I'm not sure this is always due to a failure writing metadata: e.g., what about 
an attempt to delete blocks in a failed data directory?


http://gerrit.cloudera.org:8080/#/c/24092/2/src/kudu/tablet/tablet.cc
File src/kudu/tablet/tablet.cc:

http://gerrit.cloudera.org:8080/#/c/24092/2/src/kudu/tablet/tablet.cc@1741
PS2, Line 1741:     TabletMetadata::OrphanBlockCleanupStats orphan_stats;
              :     RETURN_NOT_OK(metadata_->Flush(&orphan_stats));
              :     UpdateOrphanBlockMetrics(orphan_stats);
Here and elsewhere: why not to encapsulate this into  TabletMetadata::Flush() 
method instead of spreading this in many places at the upper level?


http://gerrit.cloudera.org:8080/#/c/24092/2/src/kudu/tablet/tablet.cc@1986
PS2, Line 1986: if (!metrics_) return;
style nit: add braces scope even for one-line 'if' scope, similar to one-line 
'for' cycle scope


http://gerrit.cloudera.org:8080/#/c/24092/2/src/kudu/tablet/tablet_metadata.h
File src/kudu/tablet/tablet_metadata.h:

http://gerrit.cloudera.org:8080/#/c/24092/2/src/kudu/tablet/tablet_metadata.h@189
PS2, Line 189:   // Callers may pass a pointer to Flush() or UpdateAndFlush() 
to receive this information, and
             :   // can then update tablet-level metrics and log the results.
nit: why to mention this here at all when this belongs rather to docs on 
particular methods/functions?  Such mentions tend to become outdated and 
confusing on updates on the related methods/functions.

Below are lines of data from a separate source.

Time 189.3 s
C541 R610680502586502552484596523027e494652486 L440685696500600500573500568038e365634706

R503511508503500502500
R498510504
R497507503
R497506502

http://gerrit.cloudera.org:8080/#/c/24092/2/src/kudu/tablet/tablet_metadata.h@192
PS2, Line 192:     // Number of orphaned blocks successfully deleted from disk.
             :     int blocks_cleaned = 0;
             :     // Number of orphaned blocks that could not be deleted (e.g. 
I/O error).
             :     // These are retained in the superblock and retried on the 
next flush.
             :     int blocks_failed = 0;
What's the reason behind using signed integers for counters when using unsigned 
for 'bytes_failed'?  Is there any reserved/special semantics for negative 
values for these two fields?


http://gerrit.cloudera.org:8080/#/c/24092/2/src/kudu/tablet/tablet_metadata.cc
File src/kudu/tablet/tablet_metadata.cc:

http://gerrit.cloudera.org:8080/#/c/24092/2/src/kudu/tablet/tablet_metadata.cc@565
PS2, Line 565: (orphaned_blocks_.size() + block_ids.size())
nit: remove the enclosing parentheses?


http://gerrit.cloudera.org:8080/#/c/24092/2/src/kudu/tablet/tablet_metadata.cc@572
PS2, Line 572: if (blocks.empty()) return stats;
style nit: always use scope braces for 'if', similar to 'for' cycle

Also, make this block evaluated before allocating the 'stats' variable on the 
stack.


http://gerrit.cloudera.org:8080/#/c/24092/2/src/kudu/tablet/tablet_metrics.h
File src/kudu/tablet/tablet_metrics.h:

http://gerrit.cloudera.org:8080/#/c/24092/2/src/kudu/tablet/tablet_metrics.h@87
PS2, Line 87: I/O or hardware errors
nit: does the related code even capable of differentiating between I/O and 
hardware errors?


http://gerrit.cloudera.org:8080/#/c/24092/2/src/kudu/tablet/tablet_metrics.h@88
PS2, Line 88: A sustained non-zero value may indicate disk issues
This is confusing.  Sustained by which means?  These counters are reset to 0 
upon restarting tablet servers, aren't they?  Also, they stay non-zero in the 
lifecycle of a tablet on particular tablet server if any blocks found orphaned 
during bootstrap.


http://gerrit.cloudera.org:8080/#/c/24092/2/src/kudu/tablet/tablet_metrics.h@92
PS2, Line 92: orphaned_block_cleanup_failures_bytes
If introducing this pairing metric for orphaned_block_cleanup_failures, why not 
to venture introducing similar metric for orphaned_blocks_cleaned?  If somebody 
in interested in knowing how much space is occupied by orphaned blocks, they 
might be curious how much was reclaimed to see if the orphaned block cleanup 
caused drop in disk space utilization since last restart of a tablet server.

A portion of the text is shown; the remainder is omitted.